When running the MapReduce program, there are many file formats for input, such as line-based log files, binary format files, database tables, and so on. So how does MapReduce read the data for different data types?

FileInputFormat common interface implementation classes include: TextInputFormat, KeyValueTextInputFormat, NLineInputFormat, CombineTextInputFormat and custom InputFormat and so on.

The most common one is TextInputFormat.

TextInputFormat is the default FileInputFormat implementation class

Read each record by row

The key is the LongWritable type that stores the starting byte offset of the line throughout the file.

The value is the content of the line, excluding any line Terminator (newline and carriage return), Text type.

The following is an example. For example, a fragment contains the following four text records

Rich learning form

Intelligent learning engine

Learning more convenient

From the real demand for more close to the enterprise

Each record can be represented as the following key / value pairs:

(0recom Rich learning form)

(20Bing Intelligent learning engine)

(49th Learning more convenient)

(74Jing from the real demand for more close to the enterprise)

CombineTextInputFormat slicing mechanism

From the above analysis, the default TextInputFormat slicing mechanism of the framework is to slice tasks by file. No matter how small the file is, it will be given to a MapTask as a separate slice. If there are a large number of small files, a large amount of MapTask will be generated, so the processing efficiency is not high.

So we can consider another slicing mechanism, namely CombineTextInputFormat.

CombineTextInputFormat application scenario

CombineTextInputFormat is used in scenarios with too many small files. It can logically plan multiple small files into a single slice, so that multiple small files can be handed over to one MapTask for processing.

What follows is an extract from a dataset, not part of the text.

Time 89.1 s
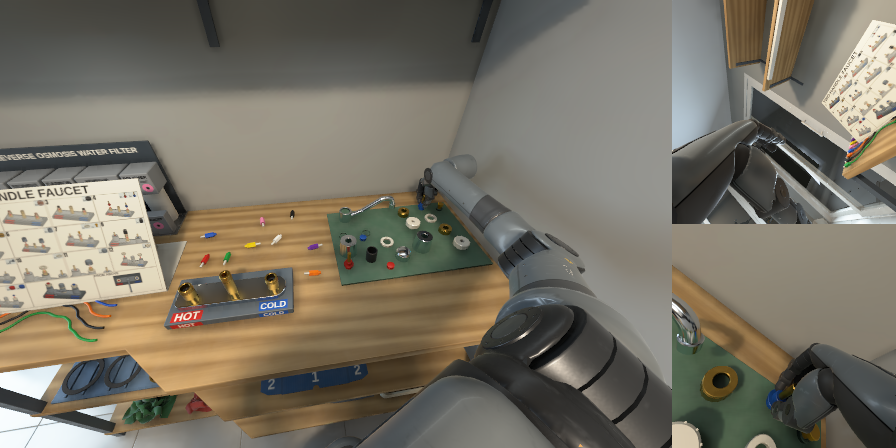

For example, in the above files, the largest is less than 7MB and the lowest is less than 2MB. Then the slicing mechanism based on CombineTextInputFormat can consider using this slicing. The specific settings are set as follows in the code of the job task.

CombineTextInputFormat.setMaxInputSplitSize (job, 4194304); / / 4m or other data

Note: the maximum value of virtual storage slice is best set according to the actual small file size. It is better to get a median according to the size of the overall file.

CombineTextInputFormat case code demo

Using the above four files as the input data source, it is expected that only one slice will be used to process four files (by default, four files will start four slices and four MapTask, which can be viewed from the console log)

Use the slicing of CombineTextInputFormat, like the following implementation process

Without any processing, run the above WordCount case program and observe that the number of slices is 4 (console log)

Add the following code to the Job code, run the program, and observe that the number of slices running is 1

/ / if InputFormat is not set, it defaults to TextInputFormat.classjob.setInputFormatClass (CombineTextInputFormat.class); / / the maximum value of virtual storage slice is set to 20mCombineTextInputFormat.setMaxInputSplitSize (job, 20971520)

Set it to 4MB first, and then try to set it to 20MB to see if the running result is 1 slice, number of splits:1

The above target conjecture is verified by the output of the console.

At this point, the study on "how to apply the hadoop slicing mechanism" is over. I hope to be able to solve your doubts. The collocation of theory and practice can better help you learn, go and try it! If you want to continue to learn more related knowledge, please continue to follow the website, the editor will continue to work hard to bring you more practical articles!

Welcome to subscribe "Shulou Technology Information " to get latest news, interesting things and hot topics in the IT industry, and controls the hottest and latest Internet news, technology news and IT industry trends.

*The comments in the above article only represent the author's personal views and do not represent the views and positions of this website. If you have more insights, please feel free to contribute and share.